The rapid development of wireless technologies leads to increasing demands for single- and dual-band microwave components such as band-pass filters.^[1–8] It is well known that with significantly low surface resistance, high-temperature superconducting (HTS) thin films can be used for HTS filters^[9,10] for low loss and high out-of-band rejection.

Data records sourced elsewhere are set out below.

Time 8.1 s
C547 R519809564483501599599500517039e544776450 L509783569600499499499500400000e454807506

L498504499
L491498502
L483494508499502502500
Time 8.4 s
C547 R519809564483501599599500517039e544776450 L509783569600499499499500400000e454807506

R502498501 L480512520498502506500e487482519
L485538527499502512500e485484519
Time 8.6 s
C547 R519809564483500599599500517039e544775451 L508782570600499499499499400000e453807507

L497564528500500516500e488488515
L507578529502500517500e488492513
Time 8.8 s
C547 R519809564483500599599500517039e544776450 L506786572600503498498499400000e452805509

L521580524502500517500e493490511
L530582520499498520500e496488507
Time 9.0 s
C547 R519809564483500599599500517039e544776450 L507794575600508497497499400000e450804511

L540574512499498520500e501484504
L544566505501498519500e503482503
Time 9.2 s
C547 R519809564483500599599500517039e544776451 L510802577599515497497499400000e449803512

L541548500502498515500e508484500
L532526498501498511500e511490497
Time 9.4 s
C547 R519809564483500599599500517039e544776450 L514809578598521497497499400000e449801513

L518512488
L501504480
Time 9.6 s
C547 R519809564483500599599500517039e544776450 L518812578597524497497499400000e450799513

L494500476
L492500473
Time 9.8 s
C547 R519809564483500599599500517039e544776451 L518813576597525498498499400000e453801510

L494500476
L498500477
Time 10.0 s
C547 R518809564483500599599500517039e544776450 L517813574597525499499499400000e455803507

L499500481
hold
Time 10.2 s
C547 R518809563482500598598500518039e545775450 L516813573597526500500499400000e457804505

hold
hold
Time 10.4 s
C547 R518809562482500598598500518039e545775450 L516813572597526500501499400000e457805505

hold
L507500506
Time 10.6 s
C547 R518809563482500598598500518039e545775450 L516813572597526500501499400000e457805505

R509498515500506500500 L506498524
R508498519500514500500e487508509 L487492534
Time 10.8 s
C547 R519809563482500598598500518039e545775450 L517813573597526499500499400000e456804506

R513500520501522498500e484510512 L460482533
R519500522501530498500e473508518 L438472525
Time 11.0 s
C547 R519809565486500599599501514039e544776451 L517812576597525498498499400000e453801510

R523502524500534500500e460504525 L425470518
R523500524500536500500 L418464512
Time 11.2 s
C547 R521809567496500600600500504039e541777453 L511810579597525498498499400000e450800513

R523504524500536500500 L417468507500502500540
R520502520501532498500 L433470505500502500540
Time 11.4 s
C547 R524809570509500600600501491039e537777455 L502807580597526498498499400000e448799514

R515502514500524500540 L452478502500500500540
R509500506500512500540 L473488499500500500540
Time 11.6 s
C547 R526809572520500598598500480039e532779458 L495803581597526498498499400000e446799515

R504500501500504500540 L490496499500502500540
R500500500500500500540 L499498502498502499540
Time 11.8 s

Extensive studies have been carried out to realize single- and dual-band band-pass filters. A cascade quadruplet coupling structure^[11,12] was used to generate transmission zeros for the high out-of-band rejection characteristics of a single-band filter. This method requires at least four resonators to realize the coupling structure. In Ref. [13], a novel microstrip feedline structure was used to introduce an extra and controllable transmission zero. This method does not need to change the main structure of the filter. However, the reconfigurable capacitor structure will cause a bad influence on the insertion loss. A dual-band filter, which was implemented by stepped-impedance resonators (SIRs) with a frequency mapping approach, was previously presented.^[14] A two-pole dual-wideband filter was also designed by using short-circuited SIRs with controllable center frequencies and bandwidths.^[15] A stub-loaded SIR was proposed in the design of dual-band filters,^[16] which exhibited multiple tunable transmission zeroes and transmission poles. However, the SIR dimensions significantly affected frequencies, and controlling the two bands independently by using the SIRs was difficult. Moreover, a superconducting dual-band filter that utilized stub-loaded resonators (SLRs) was presented in Ref. [17]. However, the two passband center frequencies were interdependent, thereby affecting the efficiency of the filter design. A multimode resonator(MMR)^[18] was applied to a compact-size dual-band filter. Each MMR could be independently designed for one passband. But the short-ended via could hardly apply to the substrate of superconducting material. Thus far, designing dual-band filters with compact circuit size and low insert loss is still a challenge.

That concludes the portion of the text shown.